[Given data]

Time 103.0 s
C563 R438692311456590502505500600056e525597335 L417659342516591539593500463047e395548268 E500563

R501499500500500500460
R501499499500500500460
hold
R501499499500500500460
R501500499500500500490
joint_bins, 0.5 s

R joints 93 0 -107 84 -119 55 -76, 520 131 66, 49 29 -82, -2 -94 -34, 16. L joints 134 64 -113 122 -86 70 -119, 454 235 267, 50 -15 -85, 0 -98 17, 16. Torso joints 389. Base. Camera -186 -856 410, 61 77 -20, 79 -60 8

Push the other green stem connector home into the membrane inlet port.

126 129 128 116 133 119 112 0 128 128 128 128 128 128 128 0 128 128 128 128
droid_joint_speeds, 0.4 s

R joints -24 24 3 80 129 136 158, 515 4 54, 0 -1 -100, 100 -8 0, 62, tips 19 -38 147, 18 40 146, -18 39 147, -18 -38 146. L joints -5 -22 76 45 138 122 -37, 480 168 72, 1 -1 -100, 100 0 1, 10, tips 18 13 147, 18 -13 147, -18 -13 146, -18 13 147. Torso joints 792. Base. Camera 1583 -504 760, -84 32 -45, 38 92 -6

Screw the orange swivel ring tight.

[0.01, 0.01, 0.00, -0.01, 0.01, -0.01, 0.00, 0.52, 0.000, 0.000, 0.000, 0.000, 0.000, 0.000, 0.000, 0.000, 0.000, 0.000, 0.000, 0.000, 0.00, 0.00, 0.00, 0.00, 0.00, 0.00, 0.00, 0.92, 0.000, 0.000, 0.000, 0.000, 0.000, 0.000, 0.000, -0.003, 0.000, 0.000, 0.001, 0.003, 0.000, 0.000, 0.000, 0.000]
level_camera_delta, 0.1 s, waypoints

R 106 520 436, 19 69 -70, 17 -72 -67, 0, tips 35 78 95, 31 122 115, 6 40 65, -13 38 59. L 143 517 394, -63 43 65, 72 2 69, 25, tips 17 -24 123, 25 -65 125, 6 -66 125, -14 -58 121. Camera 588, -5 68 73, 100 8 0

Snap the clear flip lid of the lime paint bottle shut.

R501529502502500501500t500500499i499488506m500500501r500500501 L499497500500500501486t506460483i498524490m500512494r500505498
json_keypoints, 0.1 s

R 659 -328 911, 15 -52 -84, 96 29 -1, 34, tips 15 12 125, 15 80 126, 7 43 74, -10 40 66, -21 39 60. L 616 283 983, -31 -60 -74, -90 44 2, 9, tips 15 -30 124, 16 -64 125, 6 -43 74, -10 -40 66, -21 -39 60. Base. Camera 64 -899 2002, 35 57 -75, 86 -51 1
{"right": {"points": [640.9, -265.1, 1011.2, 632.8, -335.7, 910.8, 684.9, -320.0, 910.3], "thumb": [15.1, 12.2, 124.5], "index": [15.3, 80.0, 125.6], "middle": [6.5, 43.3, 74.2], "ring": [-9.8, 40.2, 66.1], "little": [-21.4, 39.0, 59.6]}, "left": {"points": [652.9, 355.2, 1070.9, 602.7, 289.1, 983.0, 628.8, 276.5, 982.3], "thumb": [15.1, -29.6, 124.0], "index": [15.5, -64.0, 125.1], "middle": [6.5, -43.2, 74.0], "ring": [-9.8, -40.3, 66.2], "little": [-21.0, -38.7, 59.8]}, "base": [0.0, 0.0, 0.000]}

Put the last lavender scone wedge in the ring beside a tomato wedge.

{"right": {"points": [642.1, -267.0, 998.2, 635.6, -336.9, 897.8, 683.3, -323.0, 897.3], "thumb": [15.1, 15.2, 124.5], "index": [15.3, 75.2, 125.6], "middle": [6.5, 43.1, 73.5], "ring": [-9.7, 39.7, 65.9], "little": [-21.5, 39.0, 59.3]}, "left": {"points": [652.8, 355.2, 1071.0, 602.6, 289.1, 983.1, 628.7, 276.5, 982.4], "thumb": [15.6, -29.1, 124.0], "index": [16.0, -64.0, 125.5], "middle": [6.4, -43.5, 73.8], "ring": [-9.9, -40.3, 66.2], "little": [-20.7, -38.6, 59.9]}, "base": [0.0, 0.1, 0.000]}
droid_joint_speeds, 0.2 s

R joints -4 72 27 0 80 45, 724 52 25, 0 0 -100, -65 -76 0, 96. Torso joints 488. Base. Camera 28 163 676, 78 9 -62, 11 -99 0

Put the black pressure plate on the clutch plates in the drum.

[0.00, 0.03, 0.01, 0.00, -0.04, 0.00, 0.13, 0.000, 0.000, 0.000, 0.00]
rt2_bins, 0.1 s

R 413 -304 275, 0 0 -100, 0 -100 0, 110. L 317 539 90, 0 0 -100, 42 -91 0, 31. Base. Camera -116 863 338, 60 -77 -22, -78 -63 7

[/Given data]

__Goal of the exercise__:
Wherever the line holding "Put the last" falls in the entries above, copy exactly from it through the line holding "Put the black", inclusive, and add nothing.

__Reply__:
Put the last lavender scone wedge in the ring beside a tomato wedge.

{"right": {"points": [642.1, -267.0, 998.2, 635.6, -336.9, 897.8, 683.3, -323.0, 897.3], "thumb": [15.1, 15.2, 124.5], "index": [15.3, 75.2, 125.6], "middle": [6.5, 43.1, 73.5], "ring": [-9.7, 39.7, 65.9], "little": [-21.5, 39.0, 59.3]}, "left": {"points": [652.8, 355.2, 1071.0, 602.6, 289.1, 983.1, 628.7, 276.5, 982.4], "thumb": [15.6, -29.1, 124.0], "index": [16.0, -64.0, 125.5], "middle": [6.4, -43.5, 73.8], "ring": [-9.9, -40.3, 66.2], "little": [-20.7, -38.6, 59.9]}, "base": [0.0, 0.1, 0.000]}
droid_joint_speeds, 0.2 s

R joints -4 72 27 0 80 45, 724 52 25, 0 0 -100, -65 -76 0, 96. Torso joints 488. Base. Camera 28 163 676, 78 9 -62, 11 -99 0

Put the black pressure plate on the clutch plates in the drum.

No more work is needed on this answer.